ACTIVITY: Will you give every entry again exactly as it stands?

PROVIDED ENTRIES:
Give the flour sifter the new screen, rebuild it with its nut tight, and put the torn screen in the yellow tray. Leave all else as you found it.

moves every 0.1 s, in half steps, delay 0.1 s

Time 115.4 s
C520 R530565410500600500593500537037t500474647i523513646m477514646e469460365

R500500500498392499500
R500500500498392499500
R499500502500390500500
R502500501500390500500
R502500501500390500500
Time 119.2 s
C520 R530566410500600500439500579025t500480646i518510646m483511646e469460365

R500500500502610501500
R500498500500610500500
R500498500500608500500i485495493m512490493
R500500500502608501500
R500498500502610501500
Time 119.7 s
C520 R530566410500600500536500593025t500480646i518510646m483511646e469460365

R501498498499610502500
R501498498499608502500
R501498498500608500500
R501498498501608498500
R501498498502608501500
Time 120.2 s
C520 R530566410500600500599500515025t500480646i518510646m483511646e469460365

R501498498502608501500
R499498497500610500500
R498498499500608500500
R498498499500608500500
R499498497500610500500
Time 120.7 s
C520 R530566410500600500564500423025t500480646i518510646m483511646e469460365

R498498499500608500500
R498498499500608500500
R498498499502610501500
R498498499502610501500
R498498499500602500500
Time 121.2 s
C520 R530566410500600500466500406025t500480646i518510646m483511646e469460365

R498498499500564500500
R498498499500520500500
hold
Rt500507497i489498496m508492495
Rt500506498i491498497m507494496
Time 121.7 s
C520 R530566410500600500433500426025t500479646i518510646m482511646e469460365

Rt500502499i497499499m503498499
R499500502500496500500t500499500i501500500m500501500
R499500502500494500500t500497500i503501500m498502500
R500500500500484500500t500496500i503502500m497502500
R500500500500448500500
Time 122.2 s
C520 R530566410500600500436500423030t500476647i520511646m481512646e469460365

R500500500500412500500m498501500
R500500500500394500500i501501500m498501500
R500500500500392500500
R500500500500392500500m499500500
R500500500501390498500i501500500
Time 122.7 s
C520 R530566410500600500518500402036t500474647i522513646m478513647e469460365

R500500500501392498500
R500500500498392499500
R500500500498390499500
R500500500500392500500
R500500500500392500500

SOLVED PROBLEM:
Give the flour sifter the new screen, rebuild it with its nut tight, and put the torn screen in the yellow tray. Leave all else as you found it.

moves every 0.1 s, in half steps, delay 0.1 s

Time 115.4 s
C520 R530565410500600500593500537037t500474647i523513646m477514646e469460365

R500500500498392499500
R500500500498392499500
R499500502500390500500
R502500501500390500500
R502500501500390500500
Time 119.2 s
C520 R530566410500600500439500579025t500480646i518510646m483511646e469460365

R500500500502610501500
R500498500500610500500
R500498500500608500500i485495493m512490493
R500500500502608501500
R500498500502610501500
Time 119.7 s
C520 R530566410500600500536500593025t500480646i518510646m483511646e469460365

R501498498499610502500
R501498498499608502500
R501498498500608500500
R501498498501608498500
R501498498502608501500
Time 120.2 s
C520 R530566410500600500599500515025t500480646i518510646m483511646e469460365

R501498498502608501500
R499498497500610500500
R498498499500608500500
R498498499500608500500
R499498497500610500500
Time 120.7 s
C520 R530566410500600500564500423025t500480646i518510646m483511646e469460365

R498498499500608500500
R498498499500608500500
R498498499502610501500
R498498499502610501500
R498498499500602500500
Time 121.2 s
C520 R530566410500600500466500406025t500480646i518510646m483511646e469460365

R498498499500564500500
R498498499500520500500
hold
Rt500507497i489498496m508492495
Rt500506498i491498497m507494496
Time 121.7 s
C520 R530566410500600500433500426025t500479646i518510646m482511646e469460365

Rt500502499i497499499m503498499
R499500502500496500500t500499500i501500500m500501500
R499500502500494500500t500497500i503501500m498502500
R500500500500484500500t500496500i503502500m497502500
R500500500500448500500
Time 122.2 s
C520 R530566410500600500436500423030t500476647i520511646m481512646e469460365

R500500500500412500500m498501500
R500500500500394500500i501501500m498501500
R500500500500392500500
R500500500500392500500m499500500
R500500500501390498500i501500500
Time 122.7 s
C520 R530566410500600500518500402036t500474647i522513646m478513647e469460365

R500500500501392498500
R500500500498392499500
R500500500498390499500
R500500500500392500500
R500500500500392500500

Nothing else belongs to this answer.